Shadow Patriots
- First edition
- Author: Lucia St. Clair Robson
- Language: English
- Genre: Historical novel
- Publisher: Forge Books (Tor)
- Publication date: 1 May 2005
- Publication place: United States
- Media type: Print (Hardcover)
- Pages: 336 pp (first edition, hardback)
- ISBN: 0-7653-0550-X (first edition, hardback)
- OCLC: 57352803
- Dewey Decimal: 813/.54 22
- LC Class: PS3568.O3185 S47 2005

= Shadow Patriots =

2005 novel by Lucia St. Clair Robson

Shadow Patriots is 2005 historical novel by American author Lucia St. Clair Robson. It tells of the Culper Ring, a group of George Washington's spies operating out of New York City during the Revolution. The story includes familiar names—Washington, Alexander Hamilton, Benedict Arnold, Peggy Shippen—and one unfamiliar number, the mysterious Spy 355. 355 was the Culpers' code for "lady," and after 225 years she remains a nameless heroine who, many historians believe, died for her country.

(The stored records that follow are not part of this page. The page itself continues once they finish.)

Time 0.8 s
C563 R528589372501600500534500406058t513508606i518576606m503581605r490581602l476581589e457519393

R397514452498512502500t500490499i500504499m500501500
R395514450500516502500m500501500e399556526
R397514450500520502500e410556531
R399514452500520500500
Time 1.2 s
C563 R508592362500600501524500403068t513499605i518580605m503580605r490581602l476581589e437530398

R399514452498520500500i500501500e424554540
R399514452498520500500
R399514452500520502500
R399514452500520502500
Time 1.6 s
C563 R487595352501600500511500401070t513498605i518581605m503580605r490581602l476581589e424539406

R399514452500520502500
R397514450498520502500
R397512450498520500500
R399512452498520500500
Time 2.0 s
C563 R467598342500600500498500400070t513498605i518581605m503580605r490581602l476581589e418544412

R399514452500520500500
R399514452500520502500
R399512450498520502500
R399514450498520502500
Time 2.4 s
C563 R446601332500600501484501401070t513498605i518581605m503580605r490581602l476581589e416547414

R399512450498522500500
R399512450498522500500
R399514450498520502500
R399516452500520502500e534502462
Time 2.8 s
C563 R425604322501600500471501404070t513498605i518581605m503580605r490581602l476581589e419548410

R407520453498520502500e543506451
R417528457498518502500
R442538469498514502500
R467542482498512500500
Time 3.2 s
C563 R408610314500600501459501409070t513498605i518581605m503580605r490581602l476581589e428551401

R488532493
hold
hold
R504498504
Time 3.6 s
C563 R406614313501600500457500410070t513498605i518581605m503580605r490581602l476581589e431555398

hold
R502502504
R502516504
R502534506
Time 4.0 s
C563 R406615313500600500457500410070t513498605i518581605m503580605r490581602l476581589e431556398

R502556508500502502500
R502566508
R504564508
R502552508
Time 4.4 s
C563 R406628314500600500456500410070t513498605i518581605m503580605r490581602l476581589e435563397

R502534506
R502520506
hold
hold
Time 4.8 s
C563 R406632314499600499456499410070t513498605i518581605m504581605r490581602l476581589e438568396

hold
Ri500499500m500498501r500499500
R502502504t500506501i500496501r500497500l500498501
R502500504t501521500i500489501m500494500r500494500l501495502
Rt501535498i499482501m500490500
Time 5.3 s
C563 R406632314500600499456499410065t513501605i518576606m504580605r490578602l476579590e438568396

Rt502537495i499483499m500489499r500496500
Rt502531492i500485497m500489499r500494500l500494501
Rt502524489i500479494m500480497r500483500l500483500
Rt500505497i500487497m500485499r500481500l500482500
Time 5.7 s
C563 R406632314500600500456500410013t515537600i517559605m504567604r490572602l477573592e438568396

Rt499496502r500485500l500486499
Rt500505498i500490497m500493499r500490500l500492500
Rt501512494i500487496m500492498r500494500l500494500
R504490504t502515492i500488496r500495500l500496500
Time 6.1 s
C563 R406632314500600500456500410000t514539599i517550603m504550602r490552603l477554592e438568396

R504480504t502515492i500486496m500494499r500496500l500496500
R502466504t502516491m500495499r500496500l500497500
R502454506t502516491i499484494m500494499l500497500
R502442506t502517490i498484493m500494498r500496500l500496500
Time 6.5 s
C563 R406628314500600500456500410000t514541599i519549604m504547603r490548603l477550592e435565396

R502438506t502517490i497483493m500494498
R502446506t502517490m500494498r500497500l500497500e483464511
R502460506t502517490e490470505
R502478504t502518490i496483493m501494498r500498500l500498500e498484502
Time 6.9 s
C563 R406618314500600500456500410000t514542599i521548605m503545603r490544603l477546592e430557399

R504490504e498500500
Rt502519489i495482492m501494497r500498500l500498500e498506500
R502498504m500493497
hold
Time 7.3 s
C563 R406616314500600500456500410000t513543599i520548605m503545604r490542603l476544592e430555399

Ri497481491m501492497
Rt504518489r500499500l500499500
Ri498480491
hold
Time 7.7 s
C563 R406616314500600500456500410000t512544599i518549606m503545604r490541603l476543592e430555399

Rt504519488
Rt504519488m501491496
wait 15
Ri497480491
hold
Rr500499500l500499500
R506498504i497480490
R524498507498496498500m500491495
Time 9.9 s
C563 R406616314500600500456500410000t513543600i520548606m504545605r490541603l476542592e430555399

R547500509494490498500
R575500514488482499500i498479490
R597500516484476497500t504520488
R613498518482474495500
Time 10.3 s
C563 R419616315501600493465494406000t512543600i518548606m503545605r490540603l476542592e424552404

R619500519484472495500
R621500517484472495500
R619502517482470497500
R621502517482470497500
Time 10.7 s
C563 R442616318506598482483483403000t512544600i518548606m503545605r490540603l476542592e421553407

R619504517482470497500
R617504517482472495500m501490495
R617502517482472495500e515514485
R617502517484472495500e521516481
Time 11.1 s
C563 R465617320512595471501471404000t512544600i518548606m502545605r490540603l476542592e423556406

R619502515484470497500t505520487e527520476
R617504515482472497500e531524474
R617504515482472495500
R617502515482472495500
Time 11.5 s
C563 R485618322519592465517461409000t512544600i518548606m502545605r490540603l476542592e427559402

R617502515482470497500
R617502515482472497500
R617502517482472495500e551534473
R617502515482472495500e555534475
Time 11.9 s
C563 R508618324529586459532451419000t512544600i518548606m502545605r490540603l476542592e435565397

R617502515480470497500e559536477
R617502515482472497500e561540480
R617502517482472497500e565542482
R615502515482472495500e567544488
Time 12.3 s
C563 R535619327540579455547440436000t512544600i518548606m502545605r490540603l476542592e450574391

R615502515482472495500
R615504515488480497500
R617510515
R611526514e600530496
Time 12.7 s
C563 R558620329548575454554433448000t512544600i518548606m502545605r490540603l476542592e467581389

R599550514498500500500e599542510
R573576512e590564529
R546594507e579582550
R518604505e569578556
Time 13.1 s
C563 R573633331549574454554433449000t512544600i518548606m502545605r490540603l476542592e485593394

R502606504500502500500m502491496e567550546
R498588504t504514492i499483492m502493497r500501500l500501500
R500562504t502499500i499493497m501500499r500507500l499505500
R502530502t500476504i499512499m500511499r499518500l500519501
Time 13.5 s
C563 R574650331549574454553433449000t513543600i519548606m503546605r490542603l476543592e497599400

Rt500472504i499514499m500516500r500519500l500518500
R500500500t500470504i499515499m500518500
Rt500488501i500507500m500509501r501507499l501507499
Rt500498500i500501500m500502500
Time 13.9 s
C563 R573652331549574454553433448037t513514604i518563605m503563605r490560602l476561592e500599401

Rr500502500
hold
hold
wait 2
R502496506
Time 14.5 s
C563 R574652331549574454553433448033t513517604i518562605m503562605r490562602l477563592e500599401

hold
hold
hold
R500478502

The Culpers transported their intelligence from British-occupied Manhattan to Setauket, then across Long Island Sound to Washington's troops in Connecticut. The book covers more than secret codes, invisible ink, double agents, and aliases. An estimated 11,500 American soldiers died in British custody here. "The prison ship martyrs," as they're called, are part of this story, as well as intrigue in Philadelphia, the battles of Brooklyn, Monmouth, and Stony Point, the betrayal of West Point, and the hardships of the winter encampments at Valley Forge and Morristown.